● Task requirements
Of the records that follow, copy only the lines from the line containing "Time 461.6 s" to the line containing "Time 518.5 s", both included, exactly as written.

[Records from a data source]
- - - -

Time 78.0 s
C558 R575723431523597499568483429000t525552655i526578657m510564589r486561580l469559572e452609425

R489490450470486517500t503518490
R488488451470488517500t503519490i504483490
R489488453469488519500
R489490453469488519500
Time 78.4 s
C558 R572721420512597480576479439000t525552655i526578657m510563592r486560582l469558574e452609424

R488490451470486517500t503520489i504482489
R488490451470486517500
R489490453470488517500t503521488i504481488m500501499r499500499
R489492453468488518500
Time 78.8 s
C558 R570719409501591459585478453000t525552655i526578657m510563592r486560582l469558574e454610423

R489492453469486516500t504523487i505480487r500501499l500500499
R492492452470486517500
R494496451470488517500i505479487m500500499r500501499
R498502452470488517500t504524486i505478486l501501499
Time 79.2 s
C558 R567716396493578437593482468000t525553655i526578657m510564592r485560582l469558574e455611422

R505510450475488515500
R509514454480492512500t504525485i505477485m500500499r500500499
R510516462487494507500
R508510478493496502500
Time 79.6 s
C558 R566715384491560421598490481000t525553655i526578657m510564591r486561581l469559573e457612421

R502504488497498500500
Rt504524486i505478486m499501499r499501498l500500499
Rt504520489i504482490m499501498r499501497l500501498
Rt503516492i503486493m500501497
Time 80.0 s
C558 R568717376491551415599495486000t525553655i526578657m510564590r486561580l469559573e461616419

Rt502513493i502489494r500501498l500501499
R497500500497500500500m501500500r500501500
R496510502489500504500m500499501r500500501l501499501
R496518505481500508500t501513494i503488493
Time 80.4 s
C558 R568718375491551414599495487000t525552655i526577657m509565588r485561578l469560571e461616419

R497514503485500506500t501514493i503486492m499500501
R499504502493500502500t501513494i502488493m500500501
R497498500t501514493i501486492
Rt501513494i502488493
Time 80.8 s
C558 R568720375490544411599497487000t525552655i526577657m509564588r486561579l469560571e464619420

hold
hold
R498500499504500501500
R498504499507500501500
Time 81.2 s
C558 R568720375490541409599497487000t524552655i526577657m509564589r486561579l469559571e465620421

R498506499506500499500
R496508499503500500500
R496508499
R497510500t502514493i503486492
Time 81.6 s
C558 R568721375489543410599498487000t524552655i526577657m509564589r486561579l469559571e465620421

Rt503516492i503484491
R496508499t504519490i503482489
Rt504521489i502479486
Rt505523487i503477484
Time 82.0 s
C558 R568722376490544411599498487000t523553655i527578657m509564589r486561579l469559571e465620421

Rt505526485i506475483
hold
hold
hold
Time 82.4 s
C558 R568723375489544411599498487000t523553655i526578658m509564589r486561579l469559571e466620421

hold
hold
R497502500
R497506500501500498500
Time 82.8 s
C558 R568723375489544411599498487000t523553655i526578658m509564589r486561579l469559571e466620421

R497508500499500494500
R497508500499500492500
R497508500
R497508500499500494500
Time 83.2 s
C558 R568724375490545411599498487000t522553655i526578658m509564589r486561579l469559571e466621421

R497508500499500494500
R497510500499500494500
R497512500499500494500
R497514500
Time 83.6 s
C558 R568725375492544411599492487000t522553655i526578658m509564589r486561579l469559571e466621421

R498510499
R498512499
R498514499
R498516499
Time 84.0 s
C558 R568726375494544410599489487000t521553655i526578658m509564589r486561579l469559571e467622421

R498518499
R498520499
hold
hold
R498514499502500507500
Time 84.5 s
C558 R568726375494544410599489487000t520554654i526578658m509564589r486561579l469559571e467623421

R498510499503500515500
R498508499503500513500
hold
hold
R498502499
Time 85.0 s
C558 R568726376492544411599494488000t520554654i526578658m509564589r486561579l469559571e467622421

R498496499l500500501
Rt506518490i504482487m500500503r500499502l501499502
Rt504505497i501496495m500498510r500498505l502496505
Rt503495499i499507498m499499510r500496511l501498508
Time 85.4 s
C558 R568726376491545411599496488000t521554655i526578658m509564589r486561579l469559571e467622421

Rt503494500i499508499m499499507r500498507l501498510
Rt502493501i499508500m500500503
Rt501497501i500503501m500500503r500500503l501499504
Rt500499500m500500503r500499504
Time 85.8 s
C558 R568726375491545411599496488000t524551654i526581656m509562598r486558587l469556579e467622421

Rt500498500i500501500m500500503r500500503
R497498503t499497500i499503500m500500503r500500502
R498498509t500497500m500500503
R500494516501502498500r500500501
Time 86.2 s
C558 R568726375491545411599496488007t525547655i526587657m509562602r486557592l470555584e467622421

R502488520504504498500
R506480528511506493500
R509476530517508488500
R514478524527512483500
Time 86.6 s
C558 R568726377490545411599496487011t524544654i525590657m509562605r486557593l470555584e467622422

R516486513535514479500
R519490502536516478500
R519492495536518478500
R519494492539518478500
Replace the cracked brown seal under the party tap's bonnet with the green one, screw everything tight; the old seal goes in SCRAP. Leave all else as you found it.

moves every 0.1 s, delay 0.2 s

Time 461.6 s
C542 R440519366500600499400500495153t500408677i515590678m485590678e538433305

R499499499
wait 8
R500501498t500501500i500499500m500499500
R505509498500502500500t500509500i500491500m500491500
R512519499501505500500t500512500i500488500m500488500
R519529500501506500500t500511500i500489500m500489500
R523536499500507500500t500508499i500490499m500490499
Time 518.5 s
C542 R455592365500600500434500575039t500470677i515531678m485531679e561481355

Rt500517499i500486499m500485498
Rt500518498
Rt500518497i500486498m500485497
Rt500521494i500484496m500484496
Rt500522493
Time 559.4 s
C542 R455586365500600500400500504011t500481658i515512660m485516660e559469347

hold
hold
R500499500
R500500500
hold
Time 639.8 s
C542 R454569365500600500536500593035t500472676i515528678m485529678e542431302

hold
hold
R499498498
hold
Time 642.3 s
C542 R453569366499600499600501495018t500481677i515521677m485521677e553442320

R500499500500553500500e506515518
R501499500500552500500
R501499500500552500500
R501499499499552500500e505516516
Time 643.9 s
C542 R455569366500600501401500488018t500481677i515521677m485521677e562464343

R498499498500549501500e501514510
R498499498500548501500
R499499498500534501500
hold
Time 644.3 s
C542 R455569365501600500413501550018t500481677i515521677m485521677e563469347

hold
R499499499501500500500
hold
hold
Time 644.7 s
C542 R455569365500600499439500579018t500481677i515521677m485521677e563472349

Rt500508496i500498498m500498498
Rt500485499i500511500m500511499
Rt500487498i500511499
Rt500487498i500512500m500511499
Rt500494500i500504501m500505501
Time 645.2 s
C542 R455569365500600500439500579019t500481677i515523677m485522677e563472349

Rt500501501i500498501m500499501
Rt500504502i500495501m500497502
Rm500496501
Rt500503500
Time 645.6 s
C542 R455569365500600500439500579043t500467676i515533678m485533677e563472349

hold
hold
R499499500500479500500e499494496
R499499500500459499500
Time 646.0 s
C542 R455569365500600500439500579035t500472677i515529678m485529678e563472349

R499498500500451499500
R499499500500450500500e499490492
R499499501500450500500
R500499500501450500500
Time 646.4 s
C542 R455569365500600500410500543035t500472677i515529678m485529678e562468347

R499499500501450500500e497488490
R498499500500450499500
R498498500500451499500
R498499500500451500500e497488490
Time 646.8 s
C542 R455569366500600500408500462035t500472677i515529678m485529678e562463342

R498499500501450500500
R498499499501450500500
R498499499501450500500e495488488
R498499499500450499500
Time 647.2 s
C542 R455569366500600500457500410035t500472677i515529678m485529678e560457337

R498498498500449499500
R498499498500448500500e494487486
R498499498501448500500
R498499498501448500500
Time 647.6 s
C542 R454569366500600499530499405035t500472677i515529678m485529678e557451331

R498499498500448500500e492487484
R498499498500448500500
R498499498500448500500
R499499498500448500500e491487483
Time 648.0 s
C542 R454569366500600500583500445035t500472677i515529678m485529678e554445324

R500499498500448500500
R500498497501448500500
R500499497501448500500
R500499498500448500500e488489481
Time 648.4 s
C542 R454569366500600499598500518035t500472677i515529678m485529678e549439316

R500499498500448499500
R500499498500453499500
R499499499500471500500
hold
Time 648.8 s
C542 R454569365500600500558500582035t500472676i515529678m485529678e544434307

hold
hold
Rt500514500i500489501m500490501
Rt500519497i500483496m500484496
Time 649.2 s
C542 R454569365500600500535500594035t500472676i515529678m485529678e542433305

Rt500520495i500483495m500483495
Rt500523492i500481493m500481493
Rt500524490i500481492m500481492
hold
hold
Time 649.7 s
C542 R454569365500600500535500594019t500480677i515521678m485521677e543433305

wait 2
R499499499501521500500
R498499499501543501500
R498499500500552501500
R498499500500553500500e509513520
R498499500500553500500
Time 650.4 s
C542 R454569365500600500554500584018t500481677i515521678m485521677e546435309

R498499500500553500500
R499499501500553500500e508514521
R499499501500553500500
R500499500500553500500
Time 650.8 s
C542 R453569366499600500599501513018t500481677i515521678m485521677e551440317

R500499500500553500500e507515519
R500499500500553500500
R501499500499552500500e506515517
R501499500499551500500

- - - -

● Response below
Time 461.6 s
C542 R440519366500600499400500495153t500408677i515590678m485590678e538433305

R499499499
wait 8
R500501498t500501500i500499500m500499500
R505509498500502500500t500509500i500491500m500491500
R512519499501505500500t500512500i500488500m500488500
R519529500501506500500t500511500i500489500m500489500
R523536499500507500500t500508499i500490499m500490499
Time 518.5 s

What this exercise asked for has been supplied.